File Output and Writing

JavaFileWriter

A single .java file accumulator. Generators call addImport() to register imports and append() to build the class body as a string. When writeFile() is called, it assembles the final file:

// SPDX-License-Identifier: Apache-2.0
package <package>;

import <sorted imports>;

<accumulated class body>

FileSetWriter

A record holding five JavaFileWriter instances (model, schema, codec, jsonCodec, test) for a single message. Created by FileSetWriter.create() which resolves output paths and packages for each file type. After all generators run, writeAllFiles() writes them all to disk.

Output Package Structure

For a message with base package com.example.proto:

com/example/proto/
├── MessageName.java                    (model)
├── schema/
│   └── MessageNameSchema.java          (schema)
├── codec/
│   ├── MessageNameProtoCodec.java      (protobuf codec)
│   └── MessageNameJsonCodec.java       (JSON codec)
└── tests/                              (test source set)
    └── MessageNameTest.java            (unit tests)
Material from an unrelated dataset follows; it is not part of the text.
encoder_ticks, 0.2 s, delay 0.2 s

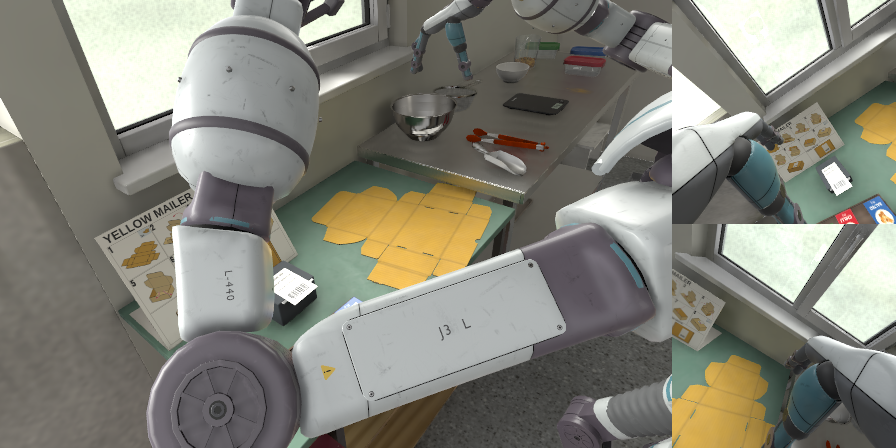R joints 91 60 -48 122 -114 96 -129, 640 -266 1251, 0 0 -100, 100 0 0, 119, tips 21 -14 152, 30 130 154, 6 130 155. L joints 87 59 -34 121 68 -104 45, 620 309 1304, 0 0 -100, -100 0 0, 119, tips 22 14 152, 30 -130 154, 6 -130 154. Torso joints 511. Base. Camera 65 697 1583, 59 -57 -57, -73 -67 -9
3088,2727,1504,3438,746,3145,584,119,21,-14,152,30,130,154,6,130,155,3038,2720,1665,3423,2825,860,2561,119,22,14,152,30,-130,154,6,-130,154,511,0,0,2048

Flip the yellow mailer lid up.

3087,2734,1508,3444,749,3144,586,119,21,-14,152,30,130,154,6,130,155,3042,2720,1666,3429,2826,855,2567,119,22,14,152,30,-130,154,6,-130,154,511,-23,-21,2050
File naming is controlled by constants in FileAndPackageNamesConfig:

File type Class suffix Sub-package
Model (none) (base)
Schema Schema schema
Protobuf Codec ProtoCodec codec
JSON Codec JsonCodec codec
Test Test tests

Code Style of the Generator

The generators use direct string construction (StringBuilder via JavaFileWriter.append()) rather than templates or AST manipulation. Java source code is built by concatenating string literals, formatted blocks (often using text blocks with .indent()), and field-specific code fragments produced by Field method calls like parseCode(), schemaFieldsDef(), and parserFieldsSetMethodCase().

This approach is simple and keeps all generation logic visible in the generator classes, but means the generators must manually manage indentation, imports, and syntax correctness.

Nested Message Handling

Nested messages (messages defined inside other messages) are detected via Generator.isInner(), which walks up the ANTLR parse tree looking for a parent MessageDefContext. Inner messages are generated as static inner classes within the outer message's model file. The JavaFileWriter abstraction allows inner type generators to append their output to the same writer as the outer type.

Dependency Resolution from JARs

The PbjProtobufExtractTransform Gradle artifact transform extracts .proto files from JAR dependencies. This allows proto files in one module to import proto definitions from another module's published JAR. The extracted protos are passed to PbjCompiler as classpath files — they are parsed for type resolution in the LookupHelper but no code is generated for them (code generation only runs for source files).